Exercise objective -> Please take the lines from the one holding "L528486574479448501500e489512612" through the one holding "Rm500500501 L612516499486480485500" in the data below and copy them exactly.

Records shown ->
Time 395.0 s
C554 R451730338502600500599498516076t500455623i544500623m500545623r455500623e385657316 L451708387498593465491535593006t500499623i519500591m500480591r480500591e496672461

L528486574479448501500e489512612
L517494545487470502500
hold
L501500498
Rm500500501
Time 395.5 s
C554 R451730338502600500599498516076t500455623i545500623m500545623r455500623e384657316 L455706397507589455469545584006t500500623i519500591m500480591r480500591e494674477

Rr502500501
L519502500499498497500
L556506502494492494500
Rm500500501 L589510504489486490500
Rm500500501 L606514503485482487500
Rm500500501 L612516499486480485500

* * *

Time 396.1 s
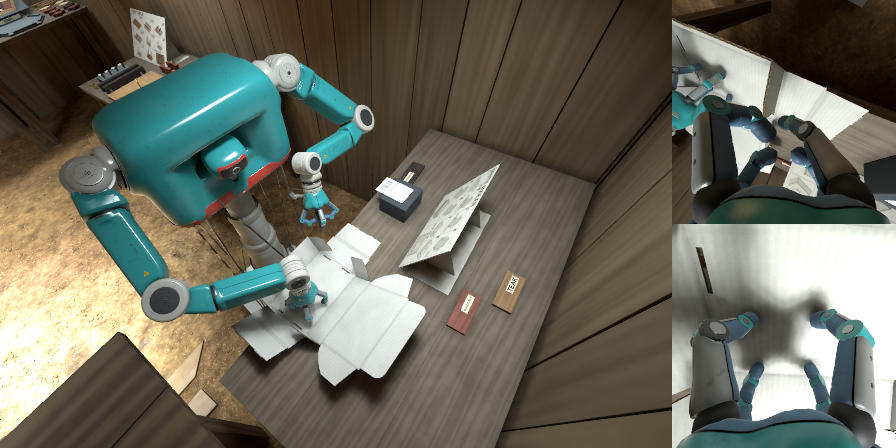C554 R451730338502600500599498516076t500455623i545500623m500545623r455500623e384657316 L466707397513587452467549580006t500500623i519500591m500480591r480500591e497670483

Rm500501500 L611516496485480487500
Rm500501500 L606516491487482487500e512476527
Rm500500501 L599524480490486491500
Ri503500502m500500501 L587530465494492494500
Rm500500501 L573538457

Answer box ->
L528486574479448501500e489512612
L517494545487470502500
hold
L501500498
Rm500500501
Time 395.5 s
C554 R451730338502600500599498516076t500455623i545500623m500545623r455500623e384657316 L455706397507589455469545584006t500500623i519500591m500480591r480500591e494674477

Rr502500501
L519502500499498497500
L556506502494492494500
Rm500500501 L589510504489486490500
Rm500500501 L606514503485482487500
Rm500500501 L612516499486480485500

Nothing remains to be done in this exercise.